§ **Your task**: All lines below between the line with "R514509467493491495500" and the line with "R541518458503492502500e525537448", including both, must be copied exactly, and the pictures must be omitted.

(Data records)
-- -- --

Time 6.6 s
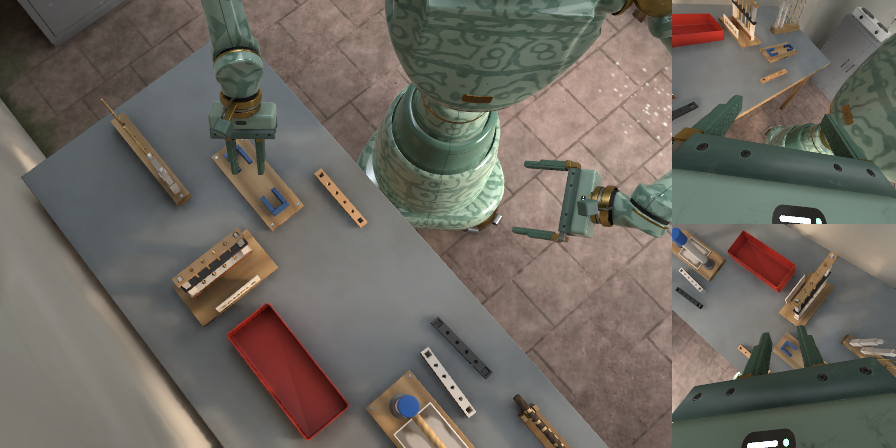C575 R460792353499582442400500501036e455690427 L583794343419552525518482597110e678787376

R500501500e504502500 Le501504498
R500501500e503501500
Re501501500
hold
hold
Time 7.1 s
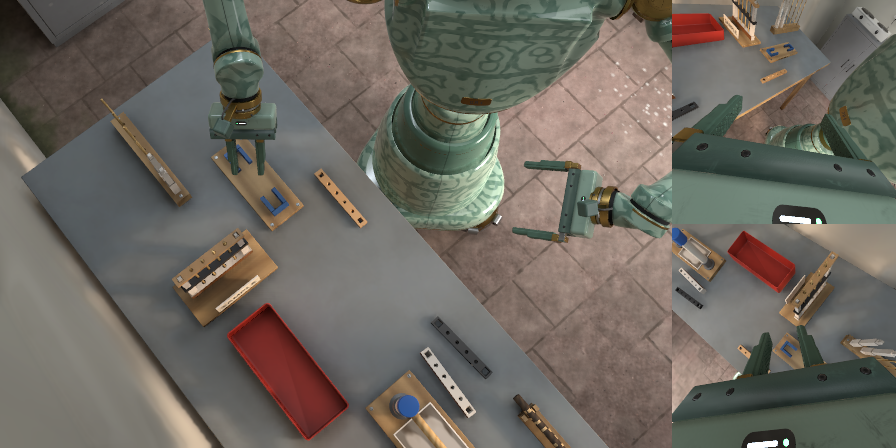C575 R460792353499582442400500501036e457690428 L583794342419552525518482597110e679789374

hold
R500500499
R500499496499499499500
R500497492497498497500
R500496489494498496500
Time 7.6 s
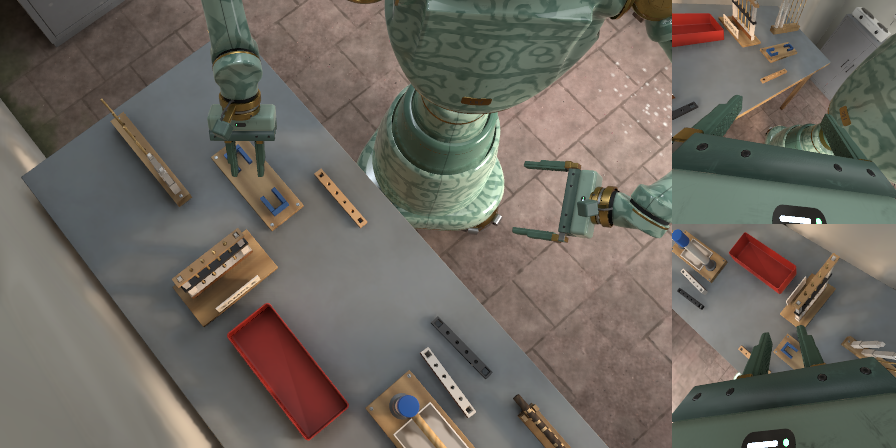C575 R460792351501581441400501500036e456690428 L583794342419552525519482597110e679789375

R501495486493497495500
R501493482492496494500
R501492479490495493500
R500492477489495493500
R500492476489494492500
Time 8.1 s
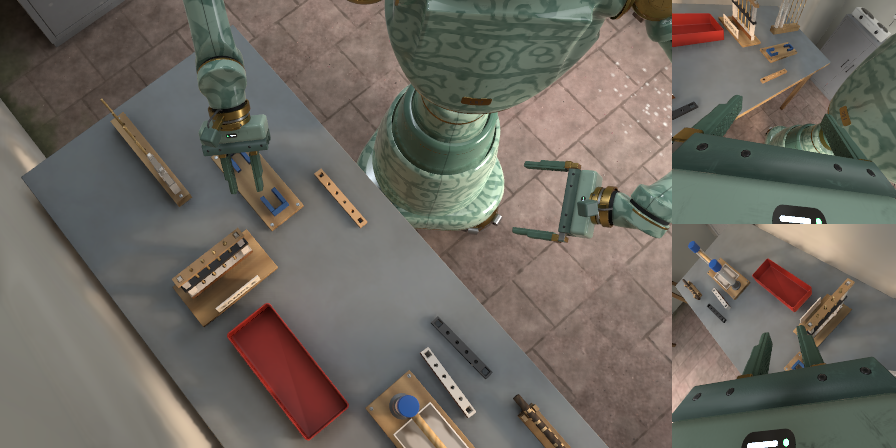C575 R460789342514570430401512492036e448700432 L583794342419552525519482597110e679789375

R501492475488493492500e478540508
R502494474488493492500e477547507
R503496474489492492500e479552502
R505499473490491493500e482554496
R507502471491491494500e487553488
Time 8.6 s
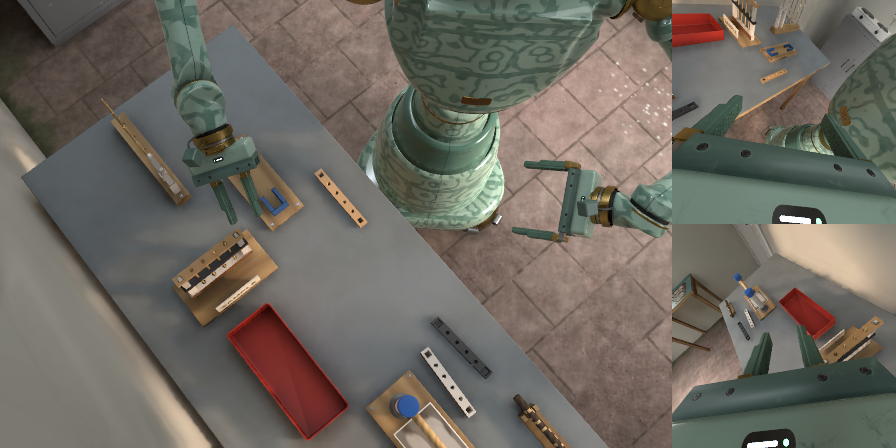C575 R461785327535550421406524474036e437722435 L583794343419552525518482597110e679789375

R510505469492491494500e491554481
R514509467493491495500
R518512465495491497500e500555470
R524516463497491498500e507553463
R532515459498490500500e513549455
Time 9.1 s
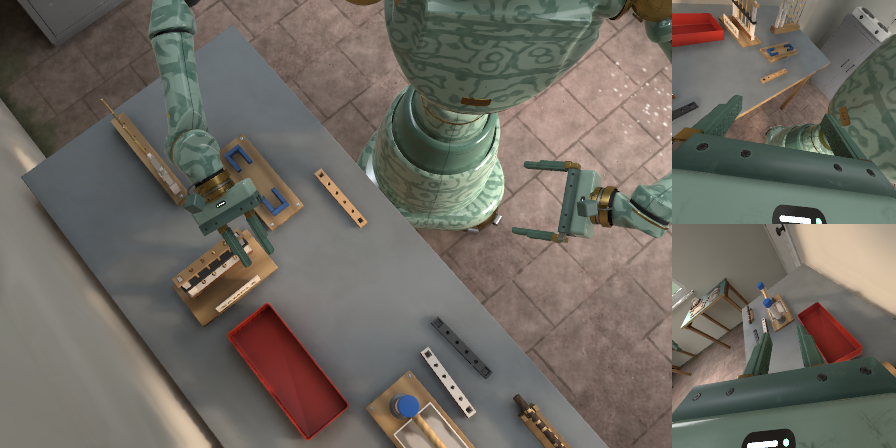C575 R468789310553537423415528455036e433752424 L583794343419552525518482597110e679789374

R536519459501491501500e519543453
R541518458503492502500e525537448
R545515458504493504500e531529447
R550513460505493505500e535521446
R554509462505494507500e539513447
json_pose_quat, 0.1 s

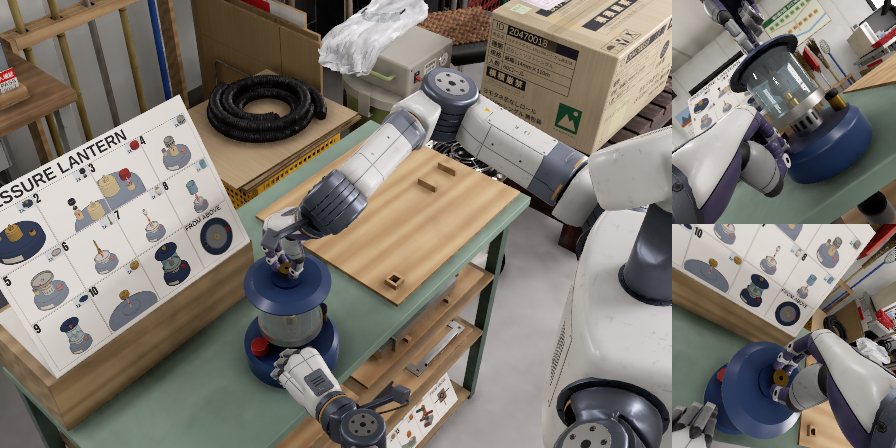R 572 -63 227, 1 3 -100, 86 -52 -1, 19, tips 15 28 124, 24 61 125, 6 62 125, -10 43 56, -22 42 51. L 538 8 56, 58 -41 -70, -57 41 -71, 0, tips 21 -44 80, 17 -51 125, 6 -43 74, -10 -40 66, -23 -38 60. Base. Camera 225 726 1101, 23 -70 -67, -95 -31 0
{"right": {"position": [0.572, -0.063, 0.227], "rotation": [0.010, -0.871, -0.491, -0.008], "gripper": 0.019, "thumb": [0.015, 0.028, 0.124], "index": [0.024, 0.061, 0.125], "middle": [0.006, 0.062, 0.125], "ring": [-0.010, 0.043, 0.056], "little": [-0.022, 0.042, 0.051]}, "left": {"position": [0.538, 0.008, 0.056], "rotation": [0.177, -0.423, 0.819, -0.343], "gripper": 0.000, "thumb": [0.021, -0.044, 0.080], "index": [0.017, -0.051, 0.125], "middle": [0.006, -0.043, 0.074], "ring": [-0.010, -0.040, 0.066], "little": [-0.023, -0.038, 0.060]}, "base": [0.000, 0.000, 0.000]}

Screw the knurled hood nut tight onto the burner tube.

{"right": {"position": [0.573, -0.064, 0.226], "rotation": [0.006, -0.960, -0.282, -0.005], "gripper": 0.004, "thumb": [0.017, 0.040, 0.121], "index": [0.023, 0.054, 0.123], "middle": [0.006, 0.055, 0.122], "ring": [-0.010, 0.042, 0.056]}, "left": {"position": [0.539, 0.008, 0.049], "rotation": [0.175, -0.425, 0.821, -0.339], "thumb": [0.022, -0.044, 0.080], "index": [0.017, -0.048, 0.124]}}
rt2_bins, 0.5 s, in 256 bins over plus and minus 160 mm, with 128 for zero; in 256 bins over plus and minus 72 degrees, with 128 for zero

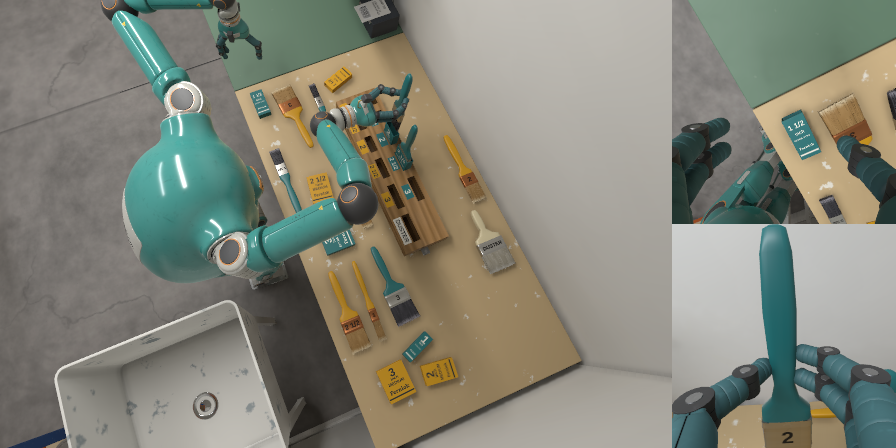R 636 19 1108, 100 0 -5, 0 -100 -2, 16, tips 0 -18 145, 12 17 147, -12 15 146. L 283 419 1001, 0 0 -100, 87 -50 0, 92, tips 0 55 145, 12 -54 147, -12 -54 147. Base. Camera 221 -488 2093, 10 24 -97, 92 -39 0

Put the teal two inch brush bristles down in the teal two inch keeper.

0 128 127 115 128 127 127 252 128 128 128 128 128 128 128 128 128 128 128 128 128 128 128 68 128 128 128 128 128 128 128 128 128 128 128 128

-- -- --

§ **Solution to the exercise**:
R514509467493491495500
R518512465495491497500e500555470
R524516463497491498500e507553463
R532515459498490500500e513549455
Time 9.1 s
C575 R468789310553537423415528455036e433752424 L583794343419552525518482597110e679789374

R536519459501491501500e519543453
R541518458503492502500e525537448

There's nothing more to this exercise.